Based on notes compiled by Mary Waldron (niece of the maker), this map was created by Henry Benjamin (Ben) Cormack (1897-1959), who was an engineer/draughtsman with a life long interest in French history, art, culture and literature. In 1917, 20-year-old Ben Cormack enlisted for military service. In August 1918 he was wounded in action and was transferred to the NZEF's Hornchurch Convalescent Hospital, Essex. During this period of rehabilitation, Cormack commenced planning and set up early working drawings with a view to producing a detailed picturesque map of France based on early prints and maps that he was able to access from several sources in London.
However, wartime conditions imposed limited access to all resources, so accordingly progress was slow and Cormacks vision was only partially completed as pieces of parchment and quality paper came to hand. Pen nibs and inks were equally difficult to come by.(The sister of another patient is said to have raided a supply retrieved from the bombed remains of a local school).

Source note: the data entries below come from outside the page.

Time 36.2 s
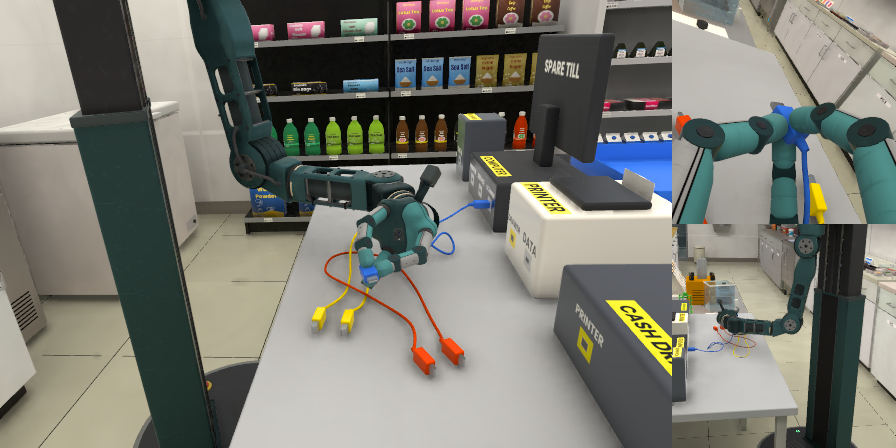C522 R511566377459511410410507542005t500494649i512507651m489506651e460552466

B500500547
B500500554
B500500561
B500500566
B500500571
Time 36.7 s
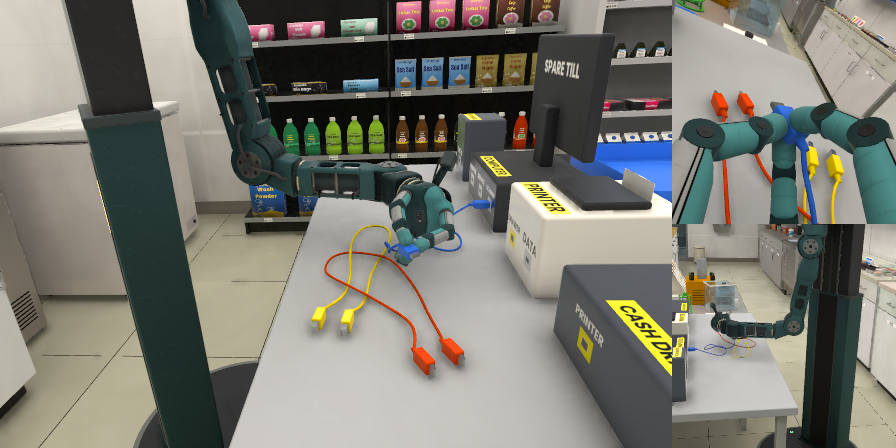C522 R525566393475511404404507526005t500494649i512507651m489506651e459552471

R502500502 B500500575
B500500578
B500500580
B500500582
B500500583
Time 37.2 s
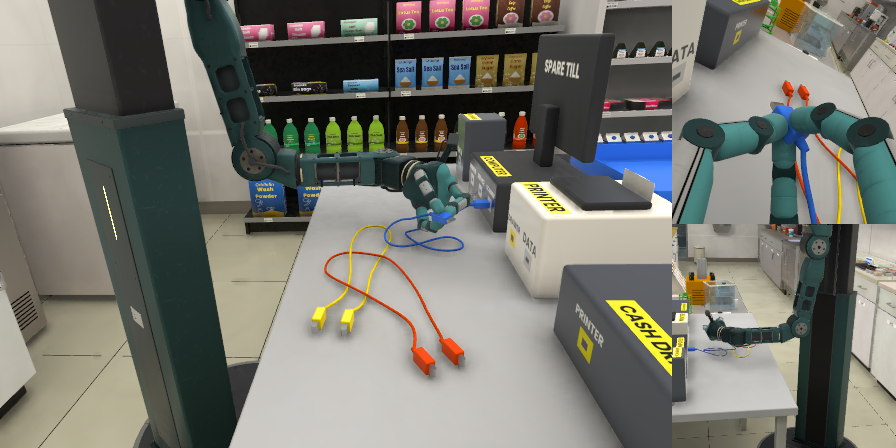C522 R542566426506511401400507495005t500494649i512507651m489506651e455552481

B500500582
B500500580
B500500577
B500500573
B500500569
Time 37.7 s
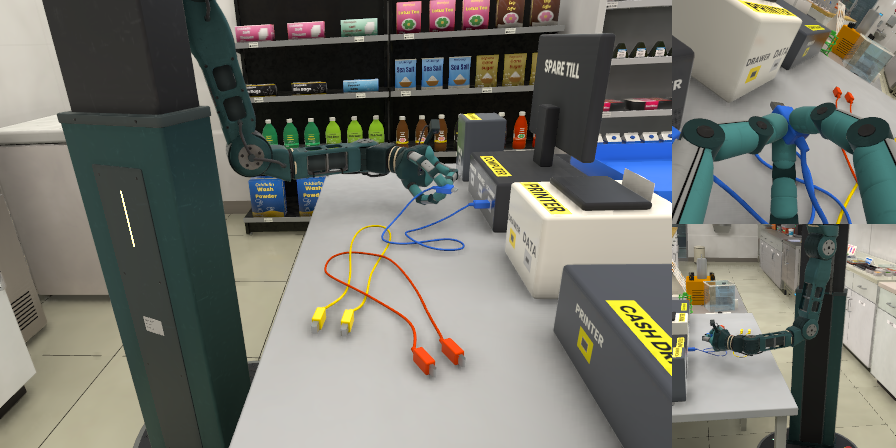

Drafts and completed drawings, and working drawings were rolled and wrapped between sheets of brown paper and along with ink bottles were carefully placed between the contents of his kit bag, when Cormack returned to New Zealand in December 1918.
When he returned to France in 1929 to continue his research, Cormack became acquainted with the work of Roger Roumagnac and Pierre Andrieu and decided to extend his drawings to include gastronomic references to towns, provinces and regions. Roumagnac illustrated in colour numerous inter-war and post-war travel books in the French Ode Guide series, with text by Dore Ogrizek. However During the intervening years between World War I and World War II, Ben continued to work towards completion of his map. Work commitments and re-enlistment in 1940 interrupted progress.
In 1949, published his work La France and Ben carefully referenced his map to the publication, taking care to retain the subtle atmosphere of towns, regions and provinces that he sought to create earlier in 1918 when he began the project.
Ben Cormack's passion for this map spanned 40 years. While in the first instance this project assumed a therapeutic respite from the trauma of active service, 'La France' [the map] emerged finally not only as testament to those early years but confirmation of Ben's lifelong interest in architectural and artistic affairs.
Until his death in 1959, the map hung prominently in Ben's study. After this his brother W Cormack inherited it and in 1962 it was passed on to Mary Cormack, Ben's only niece.